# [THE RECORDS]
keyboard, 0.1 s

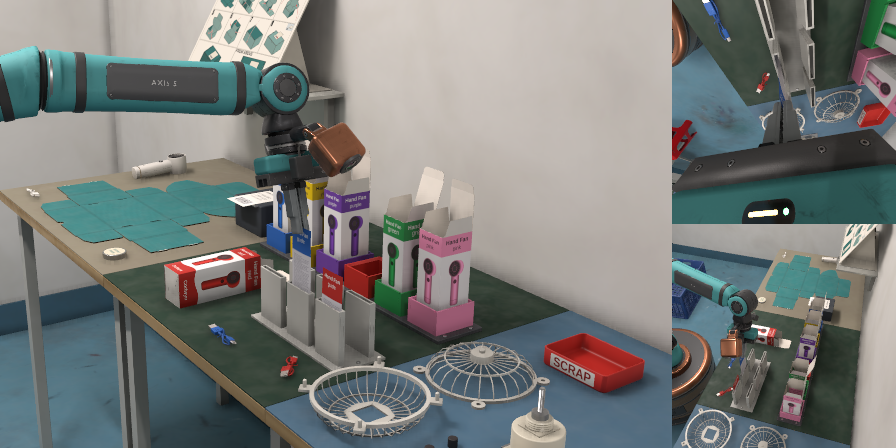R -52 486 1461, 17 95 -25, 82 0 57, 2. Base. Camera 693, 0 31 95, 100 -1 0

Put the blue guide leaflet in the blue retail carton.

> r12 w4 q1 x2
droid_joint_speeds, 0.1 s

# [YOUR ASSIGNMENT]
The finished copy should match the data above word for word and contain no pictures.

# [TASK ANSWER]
keyboard, 0.1 s

R -52 486 1461, 17 95 -25, 82 0 57, 2. Base. Camera 693, 0 31 95, 100 -1 0

Put the blue guide leaflet in the blue retail carton.

> r12 w4 q1 x2
droid_joint_speeds, 0.1 s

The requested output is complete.